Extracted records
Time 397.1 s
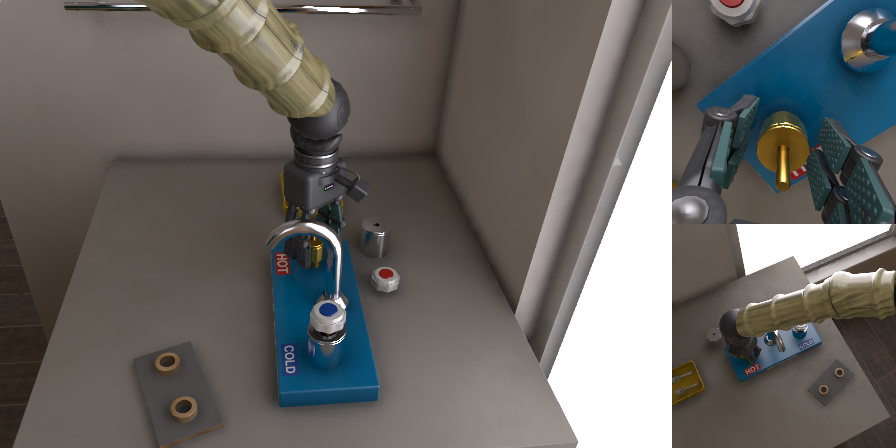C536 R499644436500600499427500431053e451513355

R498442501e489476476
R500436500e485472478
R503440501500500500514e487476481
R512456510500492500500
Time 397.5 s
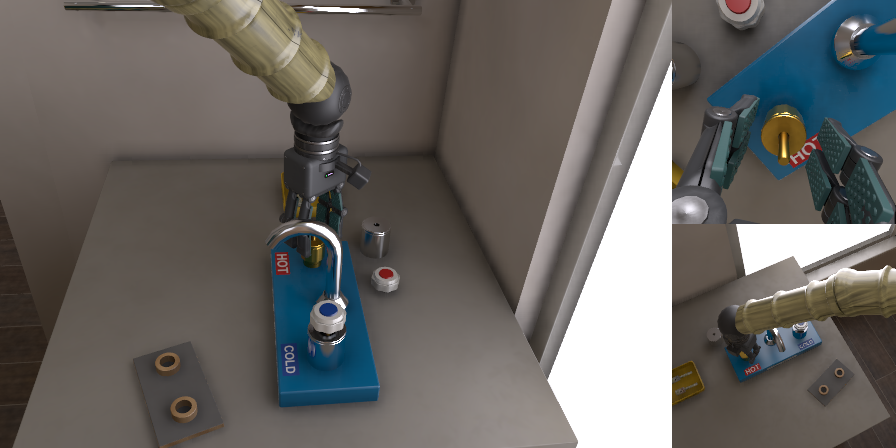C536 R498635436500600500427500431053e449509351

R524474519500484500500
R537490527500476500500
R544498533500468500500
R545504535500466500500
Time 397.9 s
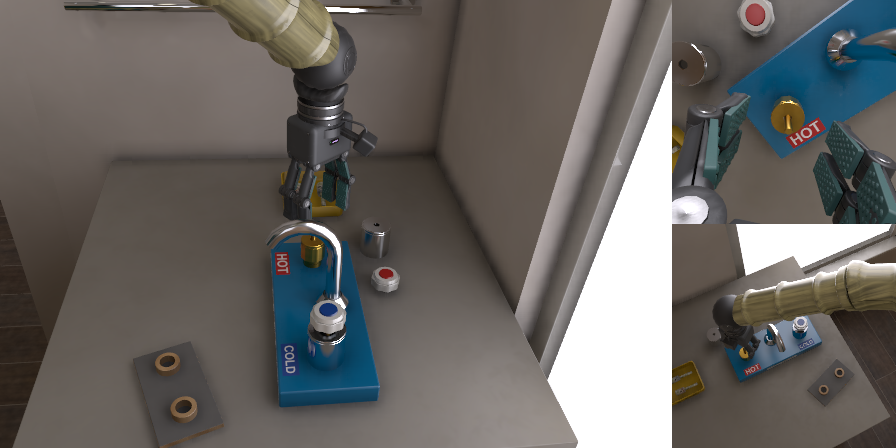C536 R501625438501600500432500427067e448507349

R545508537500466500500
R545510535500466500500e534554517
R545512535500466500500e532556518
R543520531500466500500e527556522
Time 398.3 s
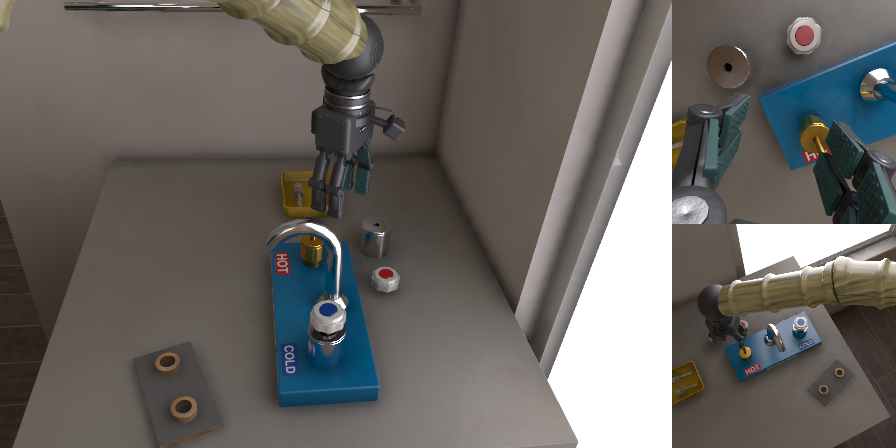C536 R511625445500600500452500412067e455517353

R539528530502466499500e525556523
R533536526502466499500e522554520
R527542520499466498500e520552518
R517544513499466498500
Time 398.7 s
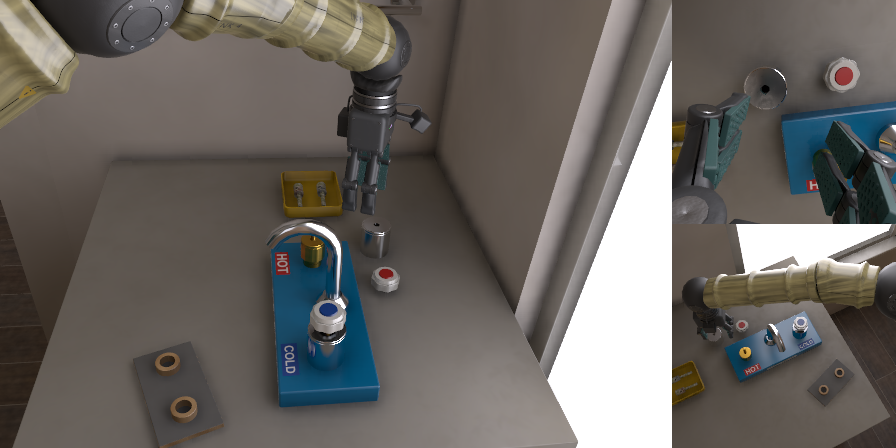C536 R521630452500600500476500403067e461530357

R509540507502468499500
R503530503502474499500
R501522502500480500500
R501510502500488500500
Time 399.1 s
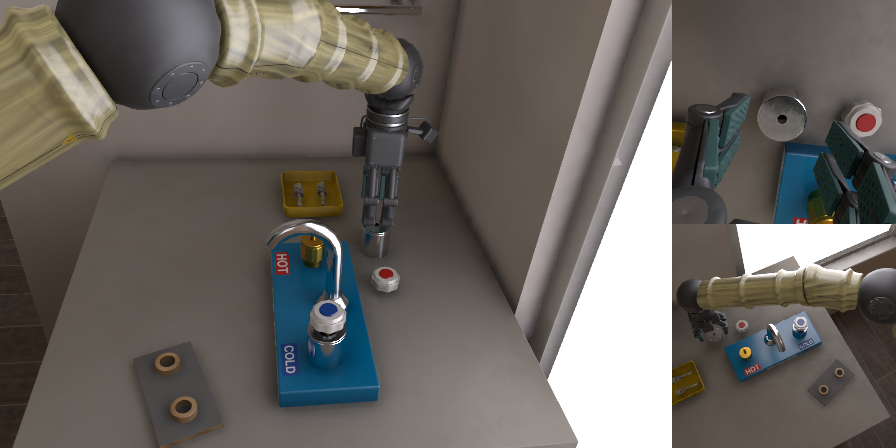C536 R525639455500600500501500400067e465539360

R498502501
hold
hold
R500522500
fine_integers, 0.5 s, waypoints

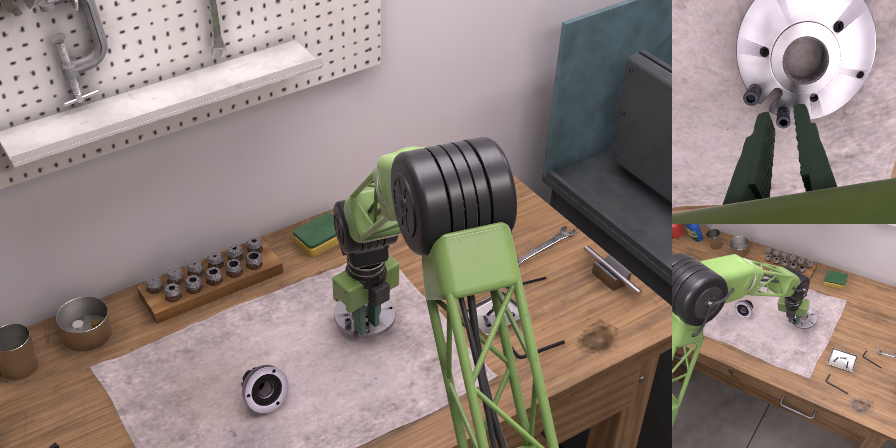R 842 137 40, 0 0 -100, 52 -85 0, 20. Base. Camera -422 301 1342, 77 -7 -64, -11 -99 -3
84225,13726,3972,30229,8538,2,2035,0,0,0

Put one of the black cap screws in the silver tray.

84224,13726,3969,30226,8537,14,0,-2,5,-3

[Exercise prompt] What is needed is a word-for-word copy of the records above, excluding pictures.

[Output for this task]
Time 397.1 s
C536 R499644436500600499427500431053e451513355

R498442501e489476476
R500436500e485472478
R503440501500500500514e487476481
R512456510500492500500
Time 397.5 s
C536 R498635436500600500427500431053e449509351

R524474519500484500500
R537490527500476500500
R544498533500468500500
R545504535500466500500
Time 397.9 s
C536 R501625438501600500432500427067e448507349

R545508537500466500500
R545510535500466500500e534554517
R545512535500466500500e532556518
R543520531500466500500e527556522
Time 398.3 s
C536 R511625445500600500452500412067e455517353

R539528530502466499500e525556523
R533536526502466499500e522554520
R527542520499466498500e520552518
R517544513499466498500
Time 398.7 s
C536 R521630452500600500476500403067e461530357

R509540507502468499500
R503530503502474499500
R501522502500480500500
R501510502500488500500
Time 399.1 s
C536 R525639455500600500501500400067e465539360

R498502501
hold
hold
R500522500
fine_integers, 0.5 s, waypoints

R 842 137 40, 0 0 -100, 52 -85 0, 20. Base. Camera -422 301 1342, 77 -7 -64, -11 -99 -3
84225,13726,3972,30229,8538,2,2035,0,0,0

Put one of the black cap screws in the silver tray.

84224,13726,3969,30226,8537,14,0,-2,5,-3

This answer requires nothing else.